Print version ISSN 0486-641X

Rev. bras. psicanál vol.50 no.1 São Paulo Mar. 2016

 

EM PAUTA

 

O homem, a psicanálise e o novo século1,2

 

Men, psychoanalysis, and the new century

 

El hombre, el psicoanálisis y el nuevo siglo

 

 

Isaias Hessel Melsohn (in memoriam)

Médico formado pela Faculdade de Medicina da Universidade de São Paulo, membro efetivo e analista com função didática da Sociedade Brasileira de Psicanálise de São Paulo (SBPSP)

 

 


RESUMO

Neste artigo, o autor propõe ser impossível falar do futuro sem que se esteja imerso no destino humano, que tem um passado, um presente e um futuro.

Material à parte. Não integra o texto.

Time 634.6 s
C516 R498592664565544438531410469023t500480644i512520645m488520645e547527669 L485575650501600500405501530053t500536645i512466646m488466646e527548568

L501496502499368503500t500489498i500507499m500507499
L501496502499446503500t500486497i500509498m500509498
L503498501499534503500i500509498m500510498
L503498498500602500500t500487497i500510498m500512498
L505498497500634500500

Ressalta a importância de retomar o passado para incorporá-lo à reflexão psicanalítica e faz um alerta para que a teoria não se transforme em doutrina. Também destaca o valor da intersubjetividade, da troca afetiva que aproxima e permite ao analista estar junto de seu paciente.

Palavras-chave: psicanálise; futuro; passado; teoria; intersubjetividade.


ABSTRACT

In this paper, the author proposes that it is impossible to talk about future without being immerse in human destiny, which has a past, a present, and a future. He highlights the importance of retaking the past, which should be incorporated into the psychoanalytic thinking, and he warns for theory not to be turned into doctrine. The author also emphasizes the value of intersubjectivity - the affection exchange which brings people closer and lets the psychoanalyst and his (or her) patient be together.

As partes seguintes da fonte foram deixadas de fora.